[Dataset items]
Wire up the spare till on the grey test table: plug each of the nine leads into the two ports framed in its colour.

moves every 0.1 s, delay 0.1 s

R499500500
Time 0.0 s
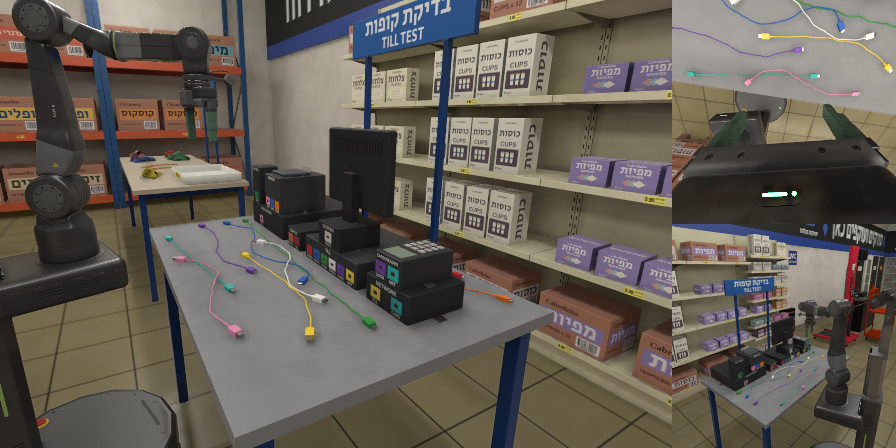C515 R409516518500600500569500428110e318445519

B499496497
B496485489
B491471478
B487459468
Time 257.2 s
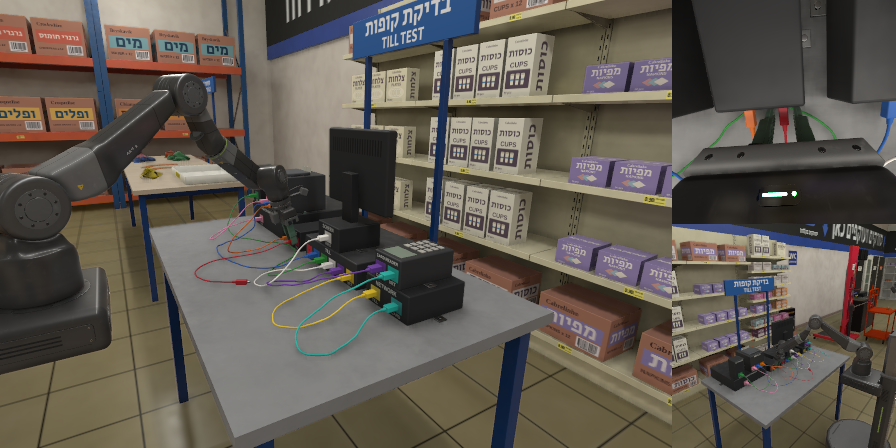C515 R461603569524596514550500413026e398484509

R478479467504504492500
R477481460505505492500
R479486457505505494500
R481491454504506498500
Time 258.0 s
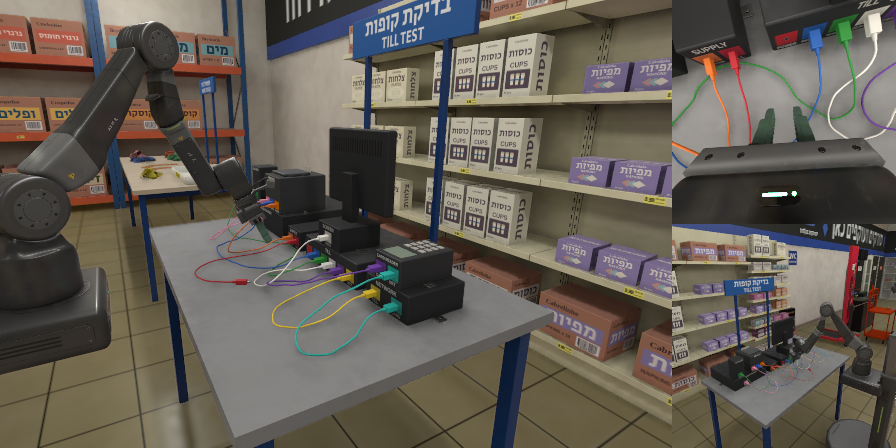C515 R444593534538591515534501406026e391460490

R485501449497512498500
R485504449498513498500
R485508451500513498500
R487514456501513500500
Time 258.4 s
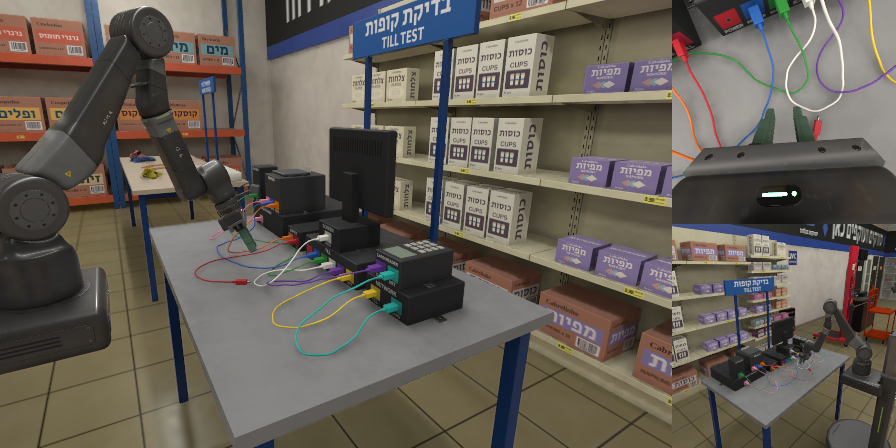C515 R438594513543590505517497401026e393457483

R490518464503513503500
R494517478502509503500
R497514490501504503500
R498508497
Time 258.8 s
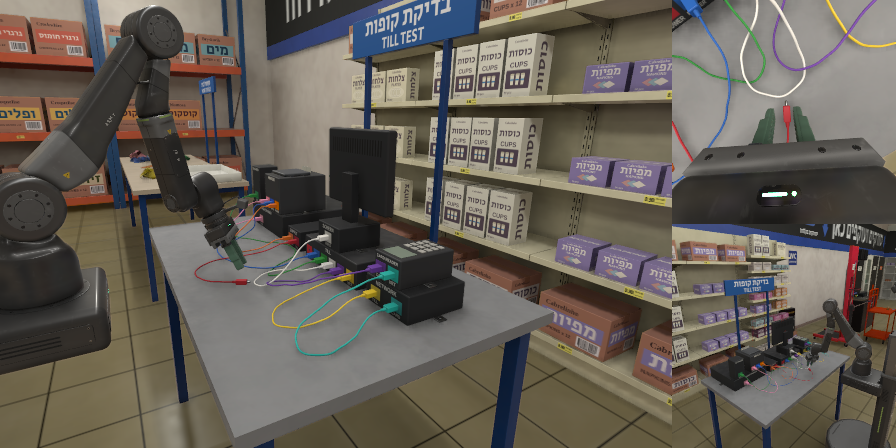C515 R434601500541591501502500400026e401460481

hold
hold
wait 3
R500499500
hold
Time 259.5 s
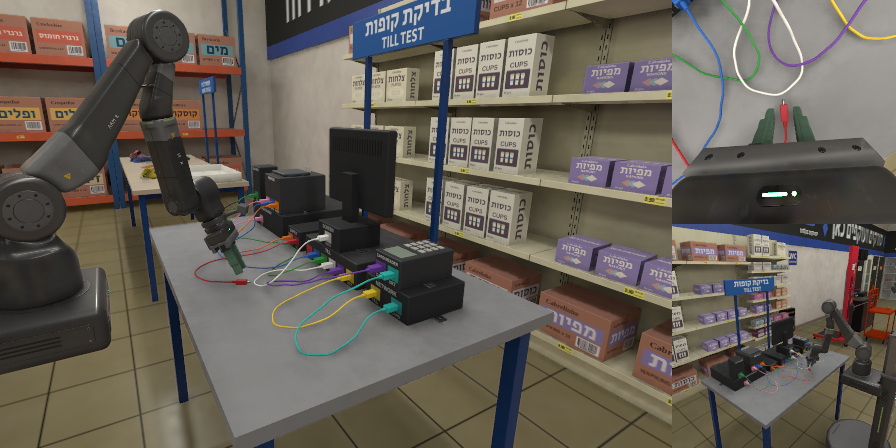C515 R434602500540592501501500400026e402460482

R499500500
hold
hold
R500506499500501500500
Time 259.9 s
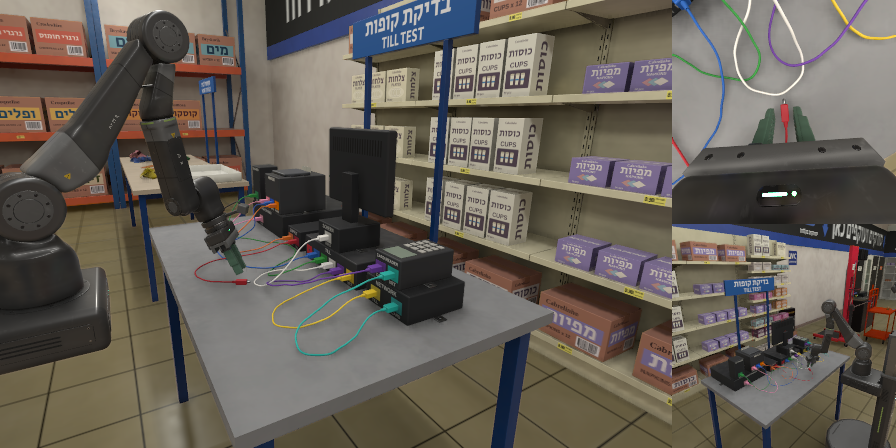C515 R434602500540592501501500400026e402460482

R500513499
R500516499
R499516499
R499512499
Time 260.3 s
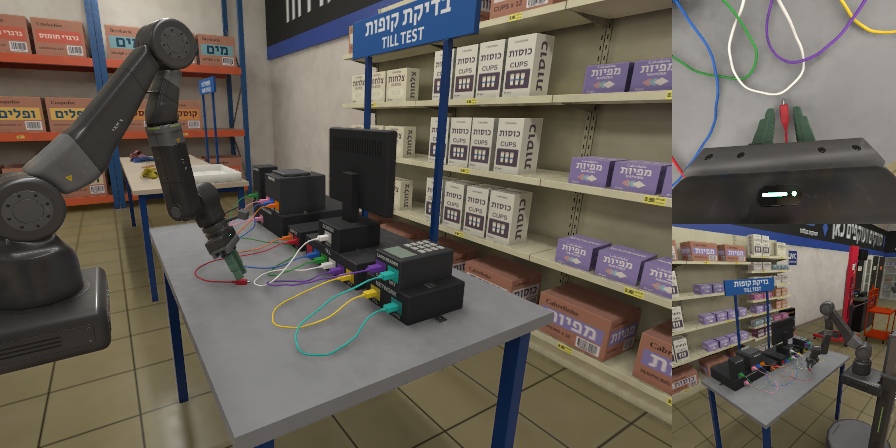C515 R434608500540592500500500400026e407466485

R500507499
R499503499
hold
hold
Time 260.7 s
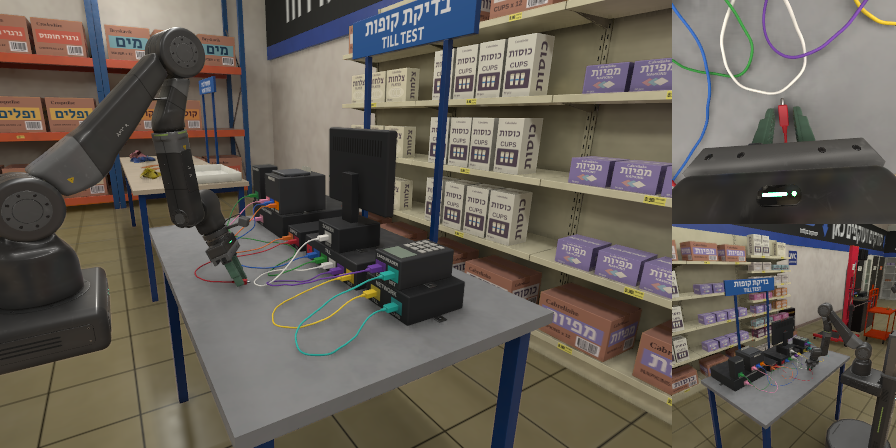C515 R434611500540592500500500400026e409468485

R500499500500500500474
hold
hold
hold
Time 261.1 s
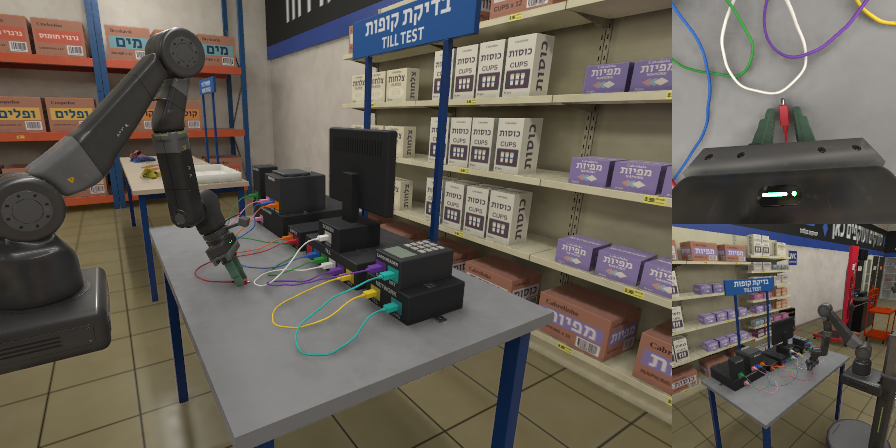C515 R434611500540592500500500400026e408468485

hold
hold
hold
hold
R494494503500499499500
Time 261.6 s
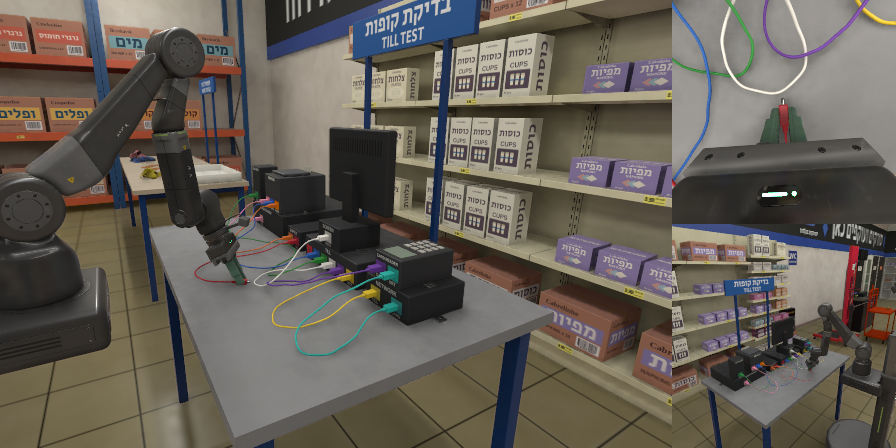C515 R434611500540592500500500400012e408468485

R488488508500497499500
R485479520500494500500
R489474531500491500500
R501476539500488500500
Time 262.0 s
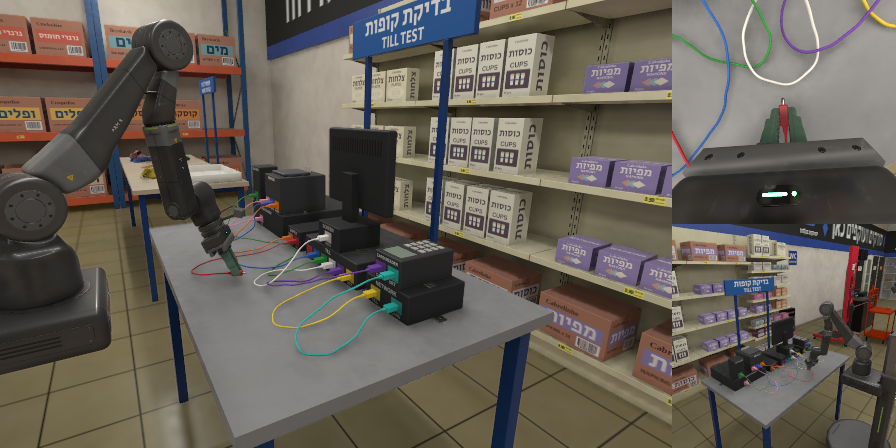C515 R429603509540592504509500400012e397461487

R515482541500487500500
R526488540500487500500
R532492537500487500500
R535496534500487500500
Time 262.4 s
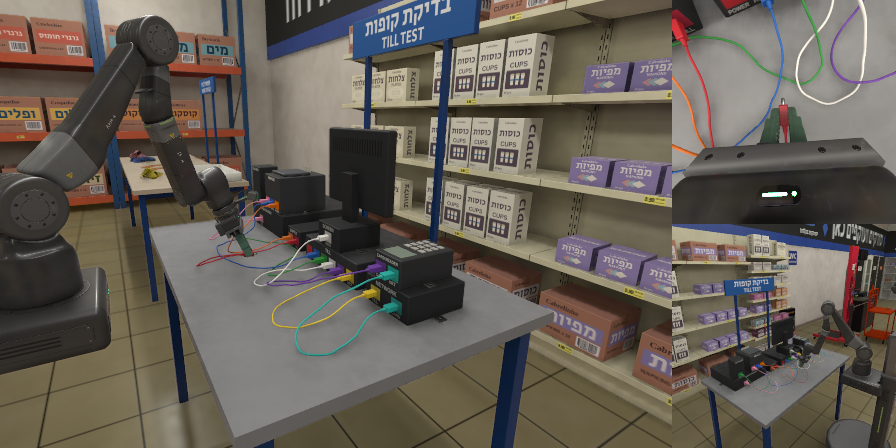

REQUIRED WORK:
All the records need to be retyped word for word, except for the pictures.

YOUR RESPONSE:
Wire up the spare till on the grey test table: plug each of the nine leads into the two ports framed in its colour.

moves every 0.1 s, delay 0.1 s

R499500500
Time 0.0 s
C515 R409516518500600500569500428110e318445519

B499496497
B496485489
B491471478
B487459468
Time 257.2 s
C515 R461603569524596514550500413026e398484509

R478479467504504492500
R477481460505505492500
R479486457505505494500
R481491454504506498500
Time 258.0 s
C515 R444593534538591515534501406026e391460490

R485501449497512498500
R485504449498513498500
R485508451500513498500
R487514456501513500500
Time 258.4 s
C515 R438594513543590505517497401026e393457483

R490518464503513503500
R494517478502509503500
R497514490501504503500
R498508497
Time 258.8 s
C515 R434601500541591501502500400026e401460481

hold
hold
wait 3
R500499500
hold
Time 259.5 s
C515 R434602500540592501501500400026e402460482

R499500500
hold
hold
R500506499500501500500
Time 259.9 s
C515 R434602500540592501501500400026e402460482

R500513499
R500516499
R499516499
R499512499
Time 260.3 s
C515 R434608500540592500500500400026e407466485

R500507499
R499503499
hold
hold
Time 260.7 s
C515 R434611500540592500500500400026e409468485

R500499500500500500474
hold
hold
hold
Time 261.1 s
C515 R434611500540592500500500400026e408468485

hold
hold
hold
hold
R494494503500499499500
Time 261.6 s
C515 R434611500540592500500500400012e408468485

R488488508500497499500
R485479520500494500500
R489474531500491500500
R501476539500488500500
Time 262.0 s
C515 R429603509540592504509500400012e397461487

R515482541500487500500
R526488540500487500500
R532492537500487500500
R535496534500487500500
Time 262.4 s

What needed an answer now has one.